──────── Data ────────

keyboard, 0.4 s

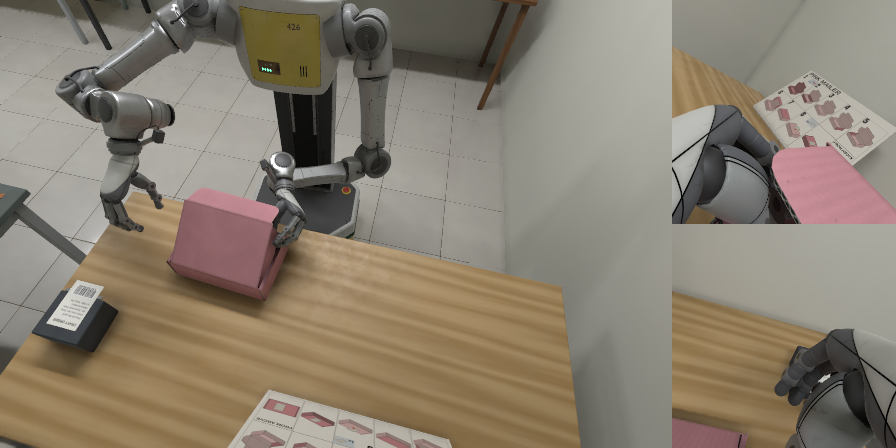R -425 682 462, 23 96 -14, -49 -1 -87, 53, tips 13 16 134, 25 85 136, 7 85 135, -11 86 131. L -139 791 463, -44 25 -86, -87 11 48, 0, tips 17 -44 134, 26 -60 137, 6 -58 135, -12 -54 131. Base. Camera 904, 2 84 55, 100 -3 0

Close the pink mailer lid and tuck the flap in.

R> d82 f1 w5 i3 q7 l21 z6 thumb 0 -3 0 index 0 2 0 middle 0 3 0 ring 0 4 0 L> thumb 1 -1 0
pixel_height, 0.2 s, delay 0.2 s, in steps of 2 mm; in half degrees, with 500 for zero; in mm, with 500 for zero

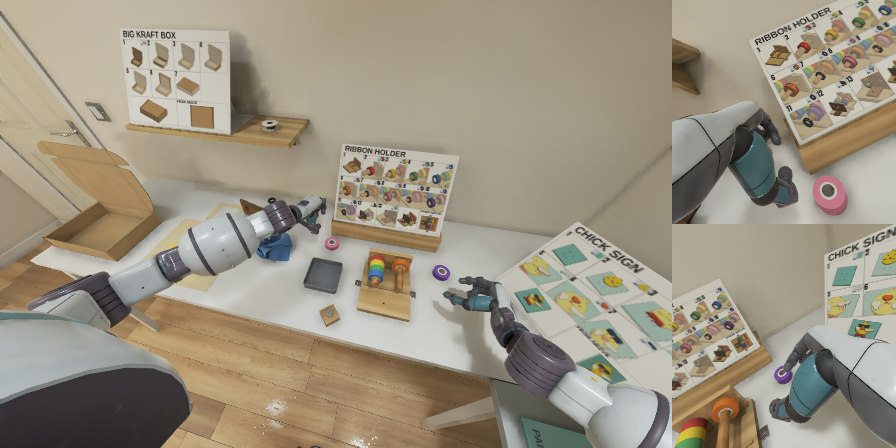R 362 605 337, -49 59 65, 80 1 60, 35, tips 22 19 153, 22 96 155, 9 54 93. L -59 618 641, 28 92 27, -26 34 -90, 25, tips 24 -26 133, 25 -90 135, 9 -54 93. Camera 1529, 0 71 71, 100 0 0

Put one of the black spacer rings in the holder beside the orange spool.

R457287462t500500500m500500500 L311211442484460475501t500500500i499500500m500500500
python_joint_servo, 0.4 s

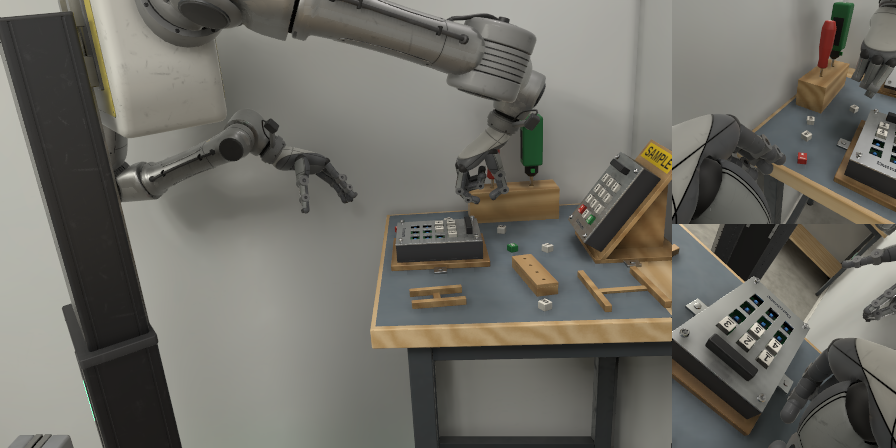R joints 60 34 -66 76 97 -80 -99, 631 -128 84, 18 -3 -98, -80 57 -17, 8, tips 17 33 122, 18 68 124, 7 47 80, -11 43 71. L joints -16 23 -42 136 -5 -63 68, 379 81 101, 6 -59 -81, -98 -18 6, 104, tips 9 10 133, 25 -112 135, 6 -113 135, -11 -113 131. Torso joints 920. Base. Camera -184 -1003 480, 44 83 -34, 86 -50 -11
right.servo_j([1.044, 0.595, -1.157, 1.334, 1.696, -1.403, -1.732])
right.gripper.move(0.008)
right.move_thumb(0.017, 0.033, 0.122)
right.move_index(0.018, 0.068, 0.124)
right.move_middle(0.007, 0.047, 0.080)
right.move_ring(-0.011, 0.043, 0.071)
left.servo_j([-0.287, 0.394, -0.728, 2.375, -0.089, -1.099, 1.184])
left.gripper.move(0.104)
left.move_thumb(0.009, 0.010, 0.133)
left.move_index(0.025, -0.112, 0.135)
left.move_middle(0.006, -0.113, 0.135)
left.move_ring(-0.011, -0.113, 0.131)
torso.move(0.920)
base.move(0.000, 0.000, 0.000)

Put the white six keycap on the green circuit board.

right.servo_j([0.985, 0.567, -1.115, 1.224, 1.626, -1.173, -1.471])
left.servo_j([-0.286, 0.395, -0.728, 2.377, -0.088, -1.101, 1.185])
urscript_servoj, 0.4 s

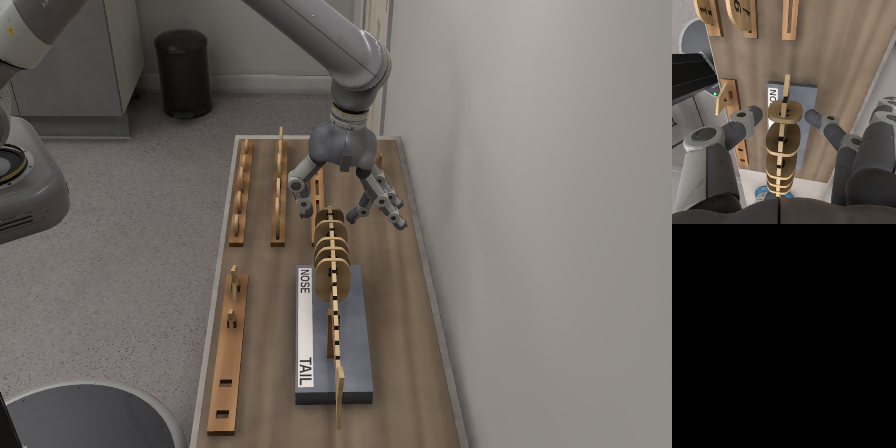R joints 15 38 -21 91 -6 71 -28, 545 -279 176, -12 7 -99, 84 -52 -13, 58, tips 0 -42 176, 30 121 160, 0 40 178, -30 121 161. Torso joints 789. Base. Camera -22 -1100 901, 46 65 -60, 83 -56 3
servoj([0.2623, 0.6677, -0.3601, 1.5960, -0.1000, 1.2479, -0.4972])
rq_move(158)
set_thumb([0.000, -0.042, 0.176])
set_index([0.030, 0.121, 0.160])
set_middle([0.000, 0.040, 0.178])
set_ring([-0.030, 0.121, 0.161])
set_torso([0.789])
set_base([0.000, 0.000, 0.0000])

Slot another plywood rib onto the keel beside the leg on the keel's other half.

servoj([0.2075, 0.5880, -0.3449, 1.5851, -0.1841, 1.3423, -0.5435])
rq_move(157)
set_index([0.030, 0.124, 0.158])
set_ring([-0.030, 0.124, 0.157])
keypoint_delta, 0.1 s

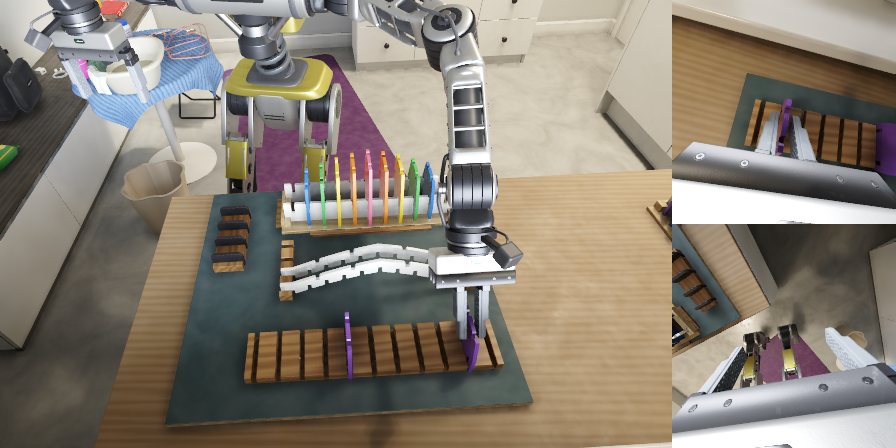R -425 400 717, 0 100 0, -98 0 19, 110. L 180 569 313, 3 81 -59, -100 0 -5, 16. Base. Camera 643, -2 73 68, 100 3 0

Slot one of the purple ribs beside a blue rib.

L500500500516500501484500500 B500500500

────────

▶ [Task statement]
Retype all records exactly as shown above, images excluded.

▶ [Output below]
keyboard, 0.4 s

R -425 682 462, 23 96 -14, -49 -1 -87, 53, tips 13 16 134, 25 85 136, 7 85 135, -11 86 131. L -139 791 463, -44 25 -86, -87 11 48, 0, tips 17 -44 134, 26 -60 137, 6 -58 135, -12 -54 131. Base. Camera 904, 2 84 55, 100 -3 0

Close the pink mailer lid and tuck the flap in.

R> d82 f1 w5 i3 q7 l21 z6 thumb 0 -3 0 index 0 2 0 middle 0 3 0 ring 0 4 0 L> thumb 1 -1 0
pixel_height, 0.2 s, delay 0.2 s, in steps of 2 mm; in half degrees, with 500 for zero; in mm, with 500 for zero

R 362 605 337, -49 59 65, 80 1 60, 35, tips 22 19 153, 22 96 155, 9 54 93. L -59 618 641, 28 92 27, -26 34 -90, 25, tips 24 -26 133, 25 -90 135, 9 -54 93. Camera 1529, 0 71 71, 100 0 0

Put one of the black spacer rings in the holder beside the orange spool.

R457287462t500500500m500500500 L311211442484460475501t500500500i499500500m500500500
python_joint_servo, 0.4 s

R joints 60 34 -66 76 97 -80 -99, 631 -128 84, 18 -3 -98, -80 57 -17, 8, tips 17 33 122, 18 68 124, 7 47 80, -11 43 71. L joints -16 23 -42 136 -5 -63 68, 379 81 101, 6 -59 -81, -98 -18 6, 104, tips 9 10 133, 25 -112 135, 6 -113 135, -11 -113 131. Torso joints 920. Base. Camera -184 -1003 480, 44 83 -34, 86 -50 -11
right.servo_j([1.044, 0.595, -1.157, 1.334, 1.696, -1.403, -1.732])
right.gripper.move(0.008)
right.move_thumb(0.017, 0.033, 0.122)
right.move_index(0.018, 0.068, 0.124)
right.move_middle(0.007, 0.047, 0.080)
right.move_ring(-0.011, 0.043, 0.071)
left.servo_j([-0.287, 0.394, -0.728, 2.375, -0.089, -1.099, 1.184])
left.gripper.move(0.104)
left.move_thumb(0.009, 0.010, 0.133)
left.move_index(0.025, -0.112, 0.135)
left.move_middle(0.006, -0.113, 0.135)
left.move_ring(-0.011, -0.113, 0.131)
torso.move(0.920)
base.move(0.000, 0.000, 0.000)

Put the white six keycap on the green circuit board.

right.servo_j([0.985, 0.567, -1.115, 1.224, 1.626, -1.173, -1.471])
left.servo_j([-0.286, 0.395, -0.728, 2.377, -0.088, -1.101, 1.185])
urscript_servoj, 0.4 s

R joints 15 38 -21 91 -6 71 -28, 545 -279 176, -12 7 -99, 84 -52 -13, 58, tips 0 -42 176, 30 121 160, 0 40 178, -30 121 161. Torso joints 789. Base. Camera -22 -1100 901, 46 65 -60, 83 -56 3
servoj([0.2623, 0.6677, -0.3601, 1.5960, -0.1000, 1.2479, -0.4972])
rq_move(158)
set_thumb([0.000, -0.042, 0.176])
set_index([0.030, 0.121, 0.160])
set_middle([0.000, 0.040, 0.178])
set_ring([-0.030, 0.121, 0.161])
set_torso([0.789])
set_base([0.000, 0.000, 0.0000])

Slot another plywood rib onto the keel beside the leg on the keel's other half.

servoj([0.2075, 0.5880, -0.3449, 1.5851, -0.1841, 1.3423, -0.5435])
rq_move(157)
set_index([0.030, 0.124, 0.158])
set_ring([-0.030, 0.124, 0.157])
keypoint_delta, 0.1 s

R -425 400 717, 0 100 0, -98 0 19, 110. L 180 569 313, 3 81 -59, -100 0 -5, 16. Base. Camera 643, -2 73 68, 100 3 0

Slot one of the purple ribs beside a blue rib.

L500500500516500501484500500 B500500500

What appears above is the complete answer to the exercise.